A friend offered to take him bowling tonight, which put me in a bind: he wanted to go and I wanted him to go, too, but there was the money thing. I had just gotten a payment in, but it was in the account I’d lost the debit card for. I’ve requested a replacement card twice and it’s never shown up, because of the damn rural mail problem. My personal account was overdrawn by $480 and the account I couldn’t access had $500 in it. Should I transfer it, and get $20 out to send with the kid bowling?
My day hung in the balance of my husband’s boss paying him back for business expenses he’d fronted. The boss seems nice enough, but he’s a rich kid who does not understand why people might not want to front the costs of his business from their personal bank accounts, and who also doesn’t get why having to wait to be reimbursed for those expenses would ever be a big deal. My husband kept not texting me back about the likelihood of that money coming in.
A couple hours later we figured out a way for him to withdraw cash on the way home, so that by the time my son’s friend’s mom dropped him off we could give her money.
Around noon I realized that I’d forgotten to feed the dogs, who were lying patiently next to their bowls.
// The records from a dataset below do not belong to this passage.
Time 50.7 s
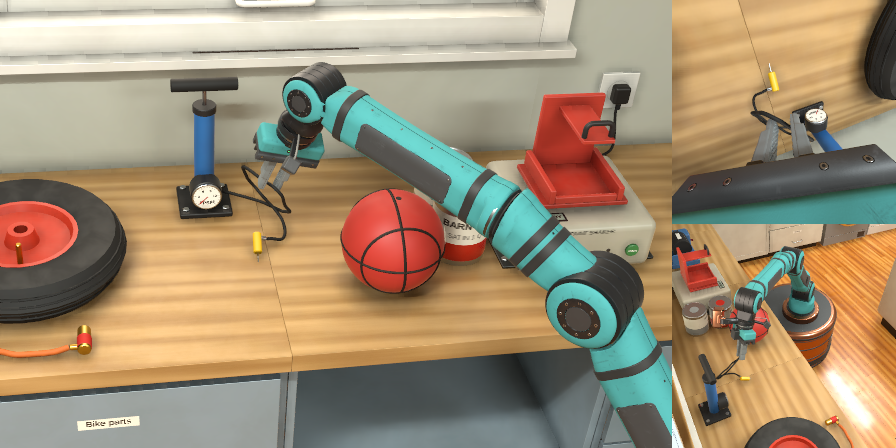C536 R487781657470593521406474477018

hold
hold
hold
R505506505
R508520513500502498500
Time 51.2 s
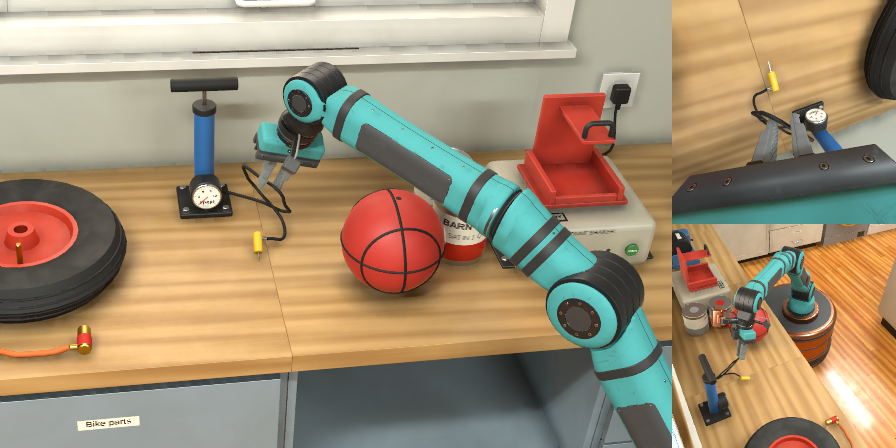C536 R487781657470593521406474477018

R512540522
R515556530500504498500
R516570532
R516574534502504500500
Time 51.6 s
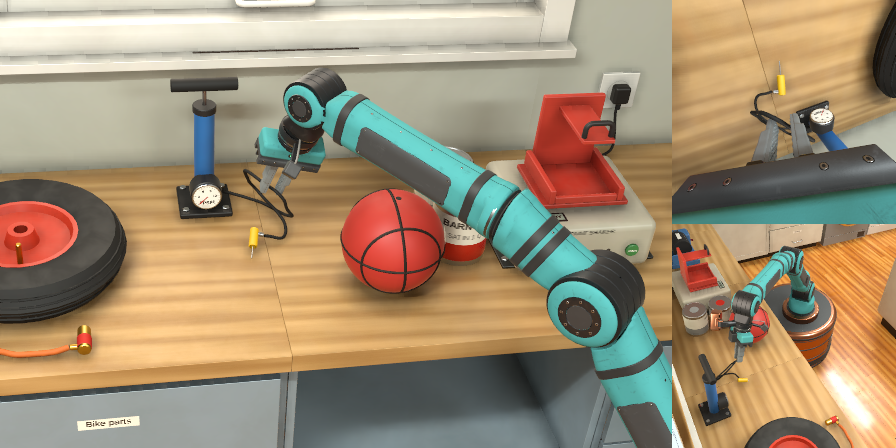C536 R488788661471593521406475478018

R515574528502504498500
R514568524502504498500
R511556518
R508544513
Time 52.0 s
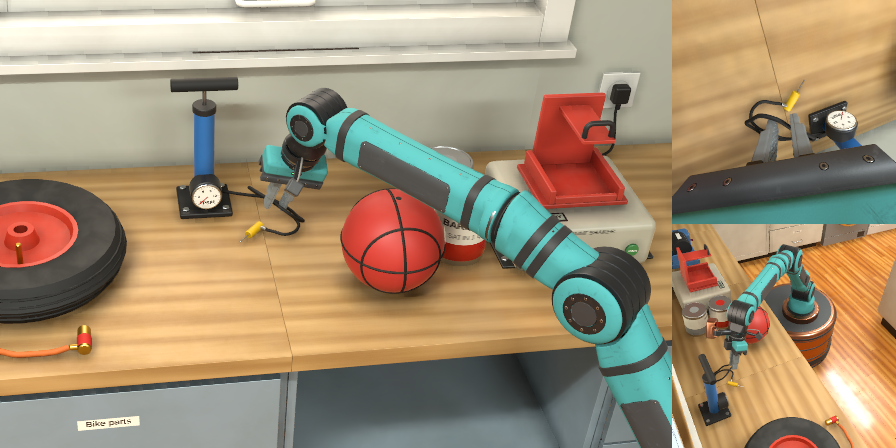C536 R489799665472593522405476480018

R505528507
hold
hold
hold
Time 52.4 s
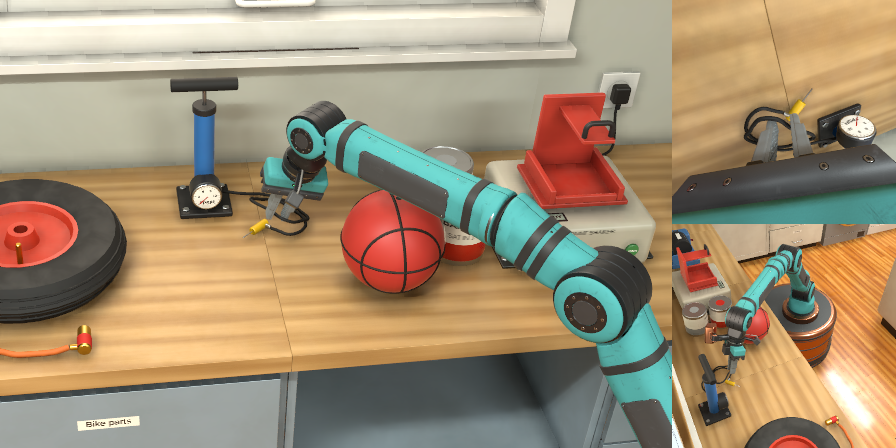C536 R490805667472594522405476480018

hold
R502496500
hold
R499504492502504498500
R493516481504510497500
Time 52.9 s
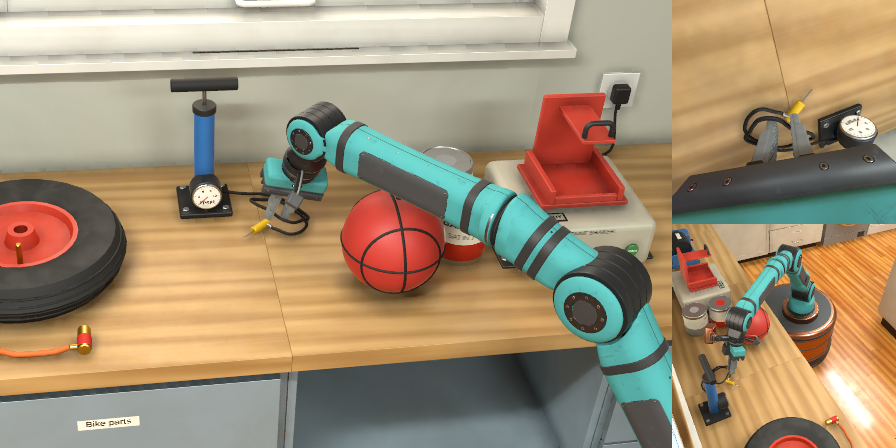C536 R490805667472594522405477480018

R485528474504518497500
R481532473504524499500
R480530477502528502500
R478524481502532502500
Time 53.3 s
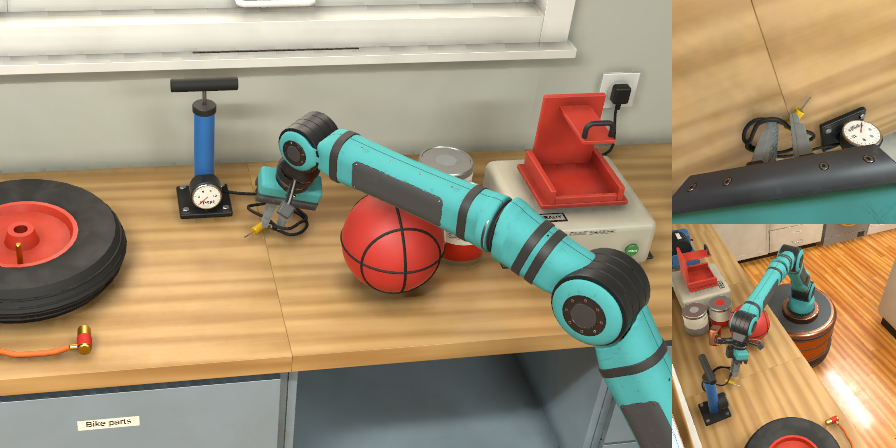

Actually it was the younger one who told me, “Mom, I think the dogs need some food.” He likes to help, adding tiny toddler handfuls of kibble to their bowls.
I had to break it to the six-year-old that I didn’t have my phone so we couldn’t join worlds. I made up for it with more YouTube and chocolate cake and hugs. Just before it was time to leave for bowling, the two-year-old fell asleep on the couch with no pants. I tried to gracefully take him from the couch to the car but accidentally hit his head with my purse and woke him up, so he cried for the first ten minutes of the trip.
On the way, I remembered a “life hack”: for some reason 7-11 ATMs will totally let you withdraw cash when your bank account is overdrawn (related: drive-through bank ATMs will usually let you deposit checks that you’ve already mobile deposited, which is technically fraud but I like to think of it as a “loan”). So we stopped at the 7-11 in Incline Village, a town so loaded with billionaires it’s sorta hard to believe they even have a 7-11, and I withdrew $40. Then I took the older kid to his pal’s French lesson. I had to leave the little one in the car, which is a tricky situation in a snowy town because I needed to leave it running, with the heat on, which meant I couldn’t lock it, and also I didn’t want to roll the windows down too much because he was still naked from the waist down. So, as I was trying to find this place and not fall on the ice or let the six-year-old fall, I was worried that either some perv would drive off in my car with my half-naked toddler in the back, or some uptight rich lady would call child protective services on me. Neither happened, we just drove home fast so I could squeeze in an hour’s worth of work while the little one ate chocolate cake and the dog licked his butt.